Rose, on the other hand, had acquired extravagant habits, chafing under the poverty?stricken circumstances in which she had grown up
For a family that had never accumulated very much in the way of material possessions, the Great Depression was less traumatic than it was for those who had never known want. Laura and Almanzo Wilder had experienced adversity on the Dakota prairies during their early years of marriage in the 1880s and had been driven in desperation during the depression?wracked and drought?plagued year of 1894 to try their luck in the more hospitable climes of Missouri. But eeking out a living on their Rocky Ridge farm just outside of Mansfield and for a time in town with Almanzo’s draying business and Laura’s cooking, had not been easy. What modest prosperity the couple had come to enjoy by the late 1920s, as Laura entered her sixties and Almanzo his seventies, was due largely to the concern and solicitude of Rose, who provided them with an annual $500 income subsidy and who, in a not untypical spendthrift gesture, built them an $11,000 English?style rock cottage across the hill from the sturdy two?story white frame farmhouse that they had lovingly built and expanded over the years with their own hands and the assistance of some local carpenters. After they moved out of their old dwelling, Rose moved in, remaining at Rocky Ridge until 1935, when she moved back East, first to New York City and then to Danbury, Connecticut.
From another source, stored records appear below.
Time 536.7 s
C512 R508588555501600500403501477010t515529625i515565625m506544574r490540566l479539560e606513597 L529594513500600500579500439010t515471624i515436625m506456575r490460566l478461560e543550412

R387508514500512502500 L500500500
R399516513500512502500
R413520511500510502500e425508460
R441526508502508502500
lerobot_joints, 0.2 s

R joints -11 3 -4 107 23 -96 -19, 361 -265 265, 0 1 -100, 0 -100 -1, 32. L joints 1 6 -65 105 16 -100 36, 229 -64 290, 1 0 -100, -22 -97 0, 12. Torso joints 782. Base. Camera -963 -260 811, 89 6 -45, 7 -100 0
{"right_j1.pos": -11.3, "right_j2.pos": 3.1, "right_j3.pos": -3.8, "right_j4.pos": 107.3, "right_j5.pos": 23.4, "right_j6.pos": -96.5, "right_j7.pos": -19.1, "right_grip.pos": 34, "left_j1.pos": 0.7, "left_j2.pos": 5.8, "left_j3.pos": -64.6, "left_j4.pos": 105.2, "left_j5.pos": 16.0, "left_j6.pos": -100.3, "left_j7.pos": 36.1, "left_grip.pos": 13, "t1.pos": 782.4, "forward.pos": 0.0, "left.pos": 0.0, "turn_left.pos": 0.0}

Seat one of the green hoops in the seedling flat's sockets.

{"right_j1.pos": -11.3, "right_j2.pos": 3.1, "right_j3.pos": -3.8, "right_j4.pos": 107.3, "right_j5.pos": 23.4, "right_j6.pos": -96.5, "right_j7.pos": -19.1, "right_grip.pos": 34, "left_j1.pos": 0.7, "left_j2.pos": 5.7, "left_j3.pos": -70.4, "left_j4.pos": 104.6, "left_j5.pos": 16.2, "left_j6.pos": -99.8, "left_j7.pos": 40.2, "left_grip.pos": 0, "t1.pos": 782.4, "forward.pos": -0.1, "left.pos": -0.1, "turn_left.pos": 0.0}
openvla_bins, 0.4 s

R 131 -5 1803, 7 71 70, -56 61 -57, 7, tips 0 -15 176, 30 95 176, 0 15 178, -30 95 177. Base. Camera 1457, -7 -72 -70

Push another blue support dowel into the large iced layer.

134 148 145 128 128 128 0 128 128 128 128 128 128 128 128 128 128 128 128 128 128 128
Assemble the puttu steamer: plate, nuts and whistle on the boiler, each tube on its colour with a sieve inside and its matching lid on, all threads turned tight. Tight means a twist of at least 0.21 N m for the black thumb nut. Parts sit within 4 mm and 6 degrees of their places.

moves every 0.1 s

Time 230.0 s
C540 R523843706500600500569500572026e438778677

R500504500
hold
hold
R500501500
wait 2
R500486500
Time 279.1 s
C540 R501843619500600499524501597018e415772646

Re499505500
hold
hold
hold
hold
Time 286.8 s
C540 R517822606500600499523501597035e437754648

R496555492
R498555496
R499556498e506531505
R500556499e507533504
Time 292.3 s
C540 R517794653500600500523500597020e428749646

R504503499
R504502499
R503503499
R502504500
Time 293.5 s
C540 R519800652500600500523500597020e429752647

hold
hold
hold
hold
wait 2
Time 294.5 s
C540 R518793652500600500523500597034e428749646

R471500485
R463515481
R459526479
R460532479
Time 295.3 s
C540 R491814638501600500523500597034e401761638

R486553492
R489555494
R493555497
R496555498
The Depression pinched the family’s finances
The strain showed itself more in Rose than in her parents. They had always managed to live on little, although as old age descended upon them, they increasingly worried about how they would be able to take care of themselves. As paychecks for short stories, novels, and other writing assignments rolled in during the 1920s, she always found ways to spend them on clothes, apartments, cars, and travel. Her approach to money assumed that it was easier to earn more of it than it was to try to save it. So rather than attempting to cut back on expenditures, she pushed herself to churn out ever more material for the book publishers and magazine editors, frantically trying to keep her head above financial water.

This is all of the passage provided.